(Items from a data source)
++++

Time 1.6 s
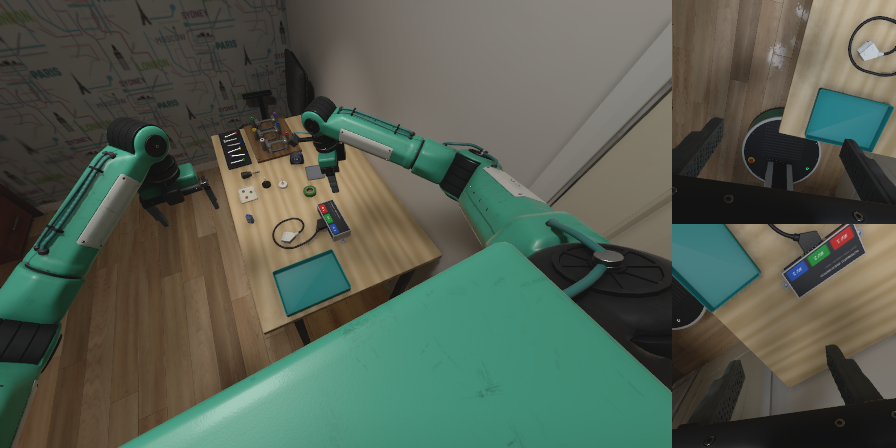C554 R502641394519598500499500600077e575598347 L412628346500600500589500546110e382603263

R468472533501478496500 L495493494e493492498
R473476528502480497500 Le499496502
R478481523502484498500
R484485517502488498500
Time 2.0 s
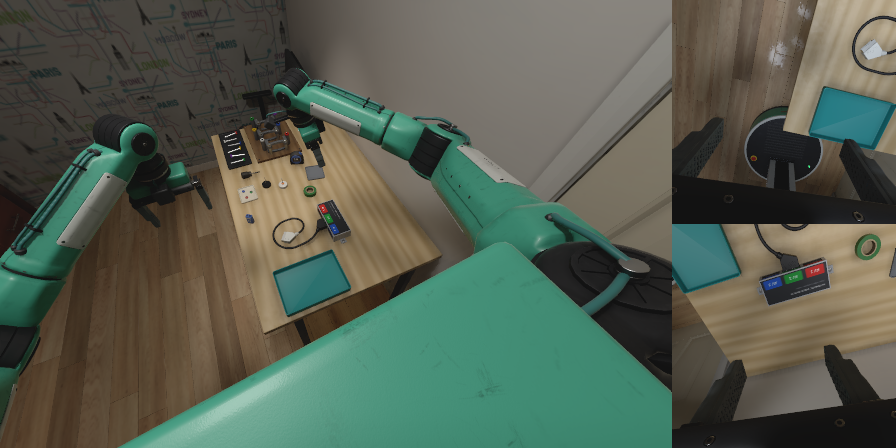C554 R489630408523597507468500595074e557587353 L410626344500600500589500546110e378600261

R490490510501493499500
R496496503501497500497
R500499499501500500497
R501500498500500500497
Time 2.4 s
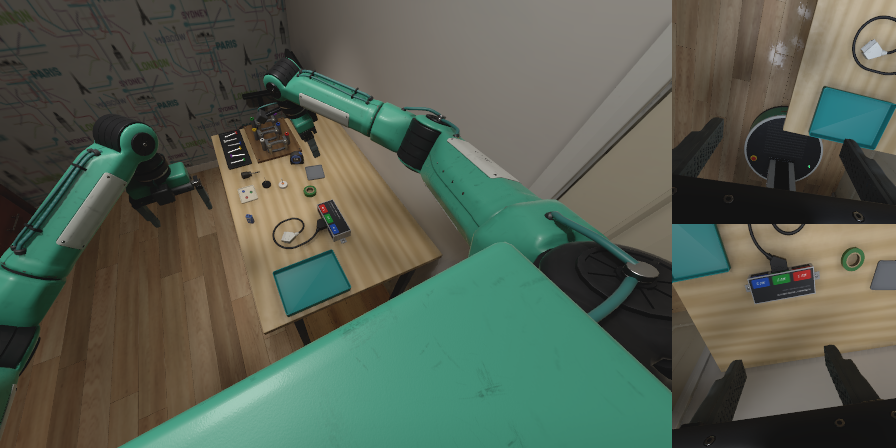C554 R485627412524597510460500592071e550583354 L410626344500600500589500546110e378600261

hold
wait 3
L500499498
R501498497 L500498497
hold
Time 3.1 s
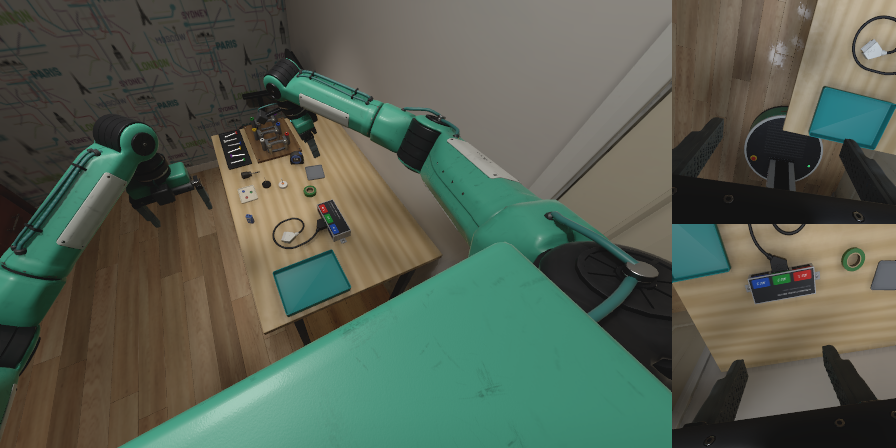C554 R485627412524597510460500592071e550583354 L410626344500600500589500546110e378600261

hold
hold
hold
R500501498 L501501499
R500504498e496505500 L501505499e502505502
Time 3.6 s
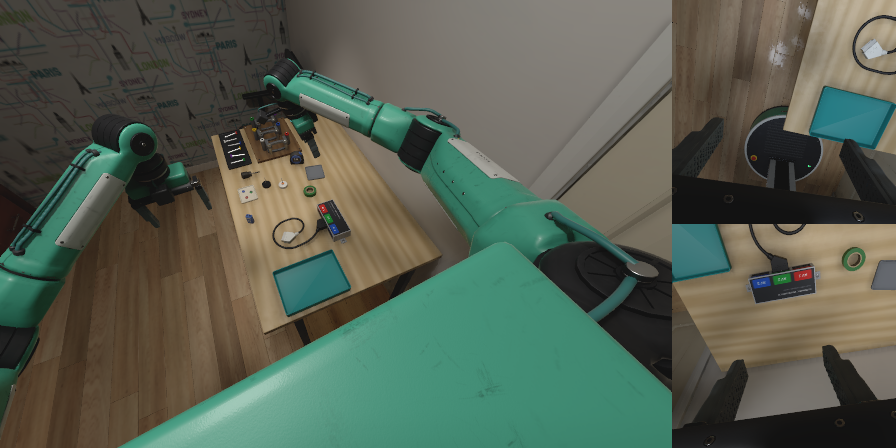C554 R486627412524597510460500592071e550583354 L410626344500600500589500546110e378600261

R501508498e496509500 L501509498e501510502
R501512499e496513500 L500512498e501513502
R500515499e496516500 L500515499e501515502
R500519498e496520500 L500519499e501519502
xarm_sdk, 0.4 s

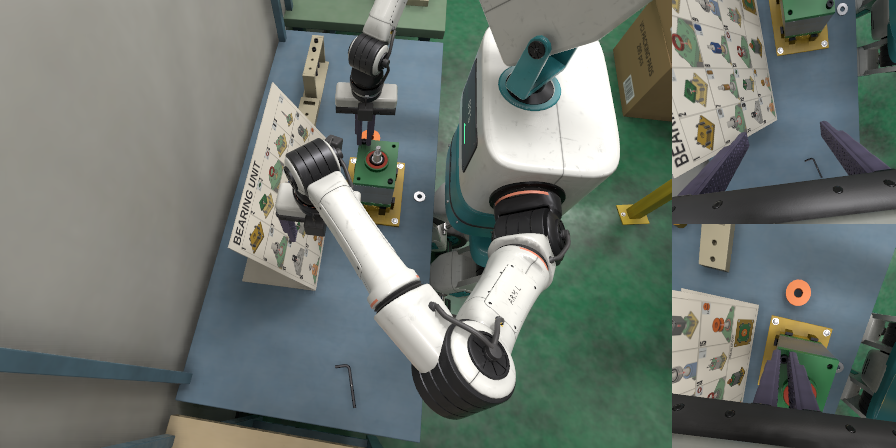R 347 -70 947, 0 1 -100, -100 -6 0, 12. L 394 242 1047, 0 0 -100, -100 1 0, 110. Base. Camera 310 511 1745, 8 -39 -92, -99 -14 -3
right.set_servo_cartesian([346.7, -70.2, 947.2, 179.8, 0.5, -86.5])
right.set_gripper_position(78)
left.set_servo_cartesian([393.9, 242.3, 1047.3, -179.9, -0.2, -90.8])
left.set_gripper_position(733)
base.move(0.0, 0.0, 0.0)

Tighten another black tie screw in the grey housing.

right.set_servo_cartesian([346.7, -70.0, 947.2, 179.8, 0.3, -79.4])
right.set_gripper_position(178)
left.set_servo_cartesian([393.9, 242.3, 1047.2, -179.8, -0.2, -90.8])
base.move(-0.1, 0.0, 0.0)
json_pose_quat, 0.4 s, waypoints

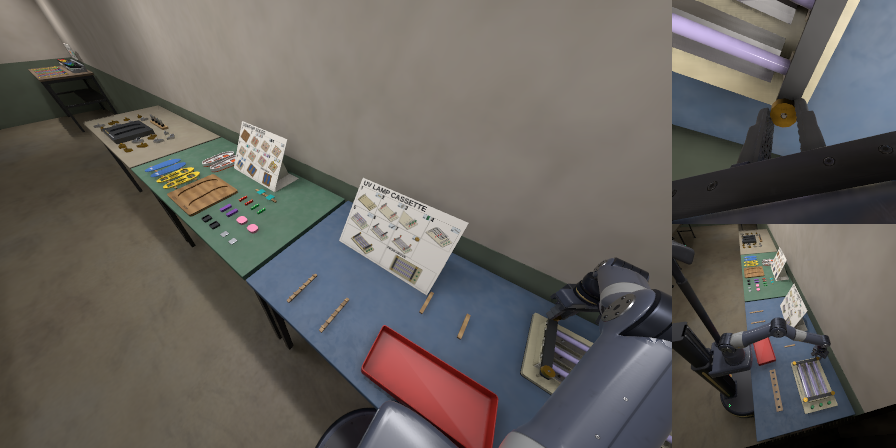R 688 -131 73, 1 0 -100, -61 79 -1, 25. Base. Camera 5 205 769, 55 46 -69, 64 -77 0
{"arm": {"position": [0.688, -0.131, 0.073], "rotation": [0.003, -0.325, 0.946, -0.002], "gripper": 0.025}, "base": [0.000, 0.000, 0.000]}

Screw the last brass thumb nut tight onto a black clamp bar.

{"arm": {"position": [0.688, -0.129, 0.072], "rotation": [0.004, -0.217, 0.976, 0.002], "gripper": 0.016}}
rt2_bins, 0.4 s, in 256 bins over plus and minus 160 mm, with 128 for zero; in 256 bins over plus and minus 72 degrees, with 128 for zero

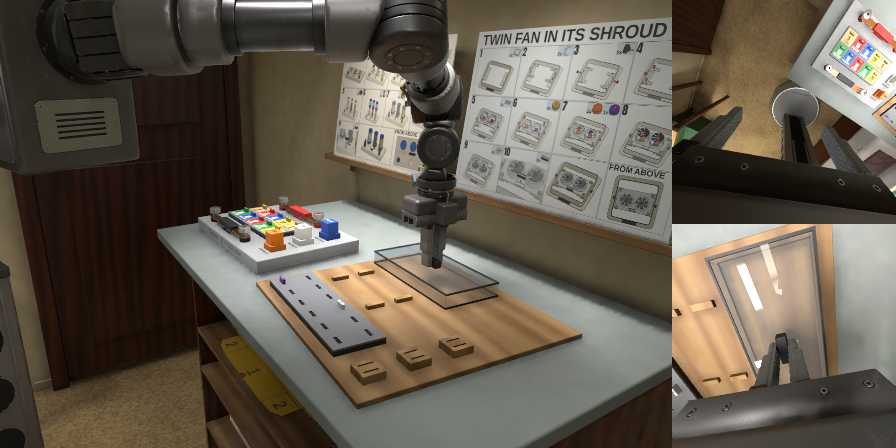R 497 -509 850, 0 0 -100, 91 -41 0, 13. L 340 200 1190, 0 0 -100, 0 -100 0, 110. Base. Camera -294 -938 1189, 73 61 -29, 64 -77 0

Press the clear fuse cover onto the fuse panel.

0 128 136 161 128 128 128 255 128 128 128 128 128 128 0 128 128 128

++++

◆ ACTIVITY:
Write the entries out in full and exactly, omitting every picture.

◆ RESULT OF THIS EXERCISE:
Time 1.6 s
C554 R502641394519598500499500600077e575598347 L412628346500600500589500546110e382603263

R468472533501478496500 L495493494e493492498
R473476528502480497500 Le499496502
R478481523502484498500
R484485517502488498500
Time 2.0 s
C554 R489630408523597507468500595074e557587353 L410626344500600500589500546110e378600261

R490490510501493499500
R496496503501497500497
R500499499501500500497
R501500498500500500497
Time 2.4 s
C554 R485627412524597510460500592071e550583354 L410626344500600500589500546110e378600261

hold
wait 3
L500499498
R501498497 L500498497
hold
Time 3.1 s
C554 R485627412524597510460500592071e550583354 L410626344500600500589500546110e378600261

hold
hold
hold
R500501498 L501501499
R500504498e496505500 L501505499e502505502
Time 3.6 s
C554 R486627412524597510460500592071e550583354 L410626344500600500589500546110e378600261

R501508498e496509500 L501509498e501510502
R501512499e496513500 L500512498e501513502
R500515499e496516500 L500515499e501515502
R500519498e496520500 L500519499e501519502
xarm_sdk, 0.4 s

R 347 -70 947, 0 1 -100, -100 -6 0, 12. L 394 242 1047, 0 0 -100, -100 1 0, 110. Base. Camera 310 511 1745, 8 -39 -92, -99 -14 -3
right.set_servo_cartesian([346.7, -70.2, 947.2, 179.8, 0.5, -86.5])
right.set_gripper_position(78)
left.set_servo_cartesian([393.9, 242.3, 1047.3, -179.9, -0.2, -90.8])
left.set_gripper_position(733)
base.move(0.0, 0.0, 0.0)

Tighten another black tie screw in the grey housing.

right.set_servo_cartesian([346.7, -70.0, 947.2, 179.8, 0.3, -79.4])
right.set_gripper_position(178)
left.set_servo_cartesian([393.9, 242.3, 1047.2, -179.8, -0.2, -90.8])
base.move(-0.1, 0.0, 0.0)
json_pose_quat, 0.4 s, waypoints

R 688 -131 73, 1 0 -100, -61 79 -1, 25. Base. Camera 5 205 769, 55 46 -69, 64 -77 0
{"arm": {"position": [0.688, -0.131, 0.073], "rotation": [0.003, -0.325, 0.946, -0.002], "gripper": 0.025}, "base": [0.000, 0.000, 0.000]}

Screw the last brass thumb nut tight onto a black clamp bar.

{"arm": {"position": [0.688, -0.129, 0.072], "rotation": [0.004, -0.217, 0.976, 0.002], "gripper": 0.016}}
rt2_bins, 0.4 s, in 256 bins over plus and minus 160 mm, with 128 for zero; in 256 bins over plus and minus 72 degrees, with 128 for zero

R 497 -509 850, 0 0 -100, 91 -41 0, 13. L 340 200 1190, 0 0 -100, 0 -100 0, 110. Base. Camera -294 -938 1189, 73 61 -29, 64 -77 0

Press the clear fuse cover onto the fuse panel.

0 128 136 161 128 128 128 255 128 128 128 128 128 128 0 128 128 128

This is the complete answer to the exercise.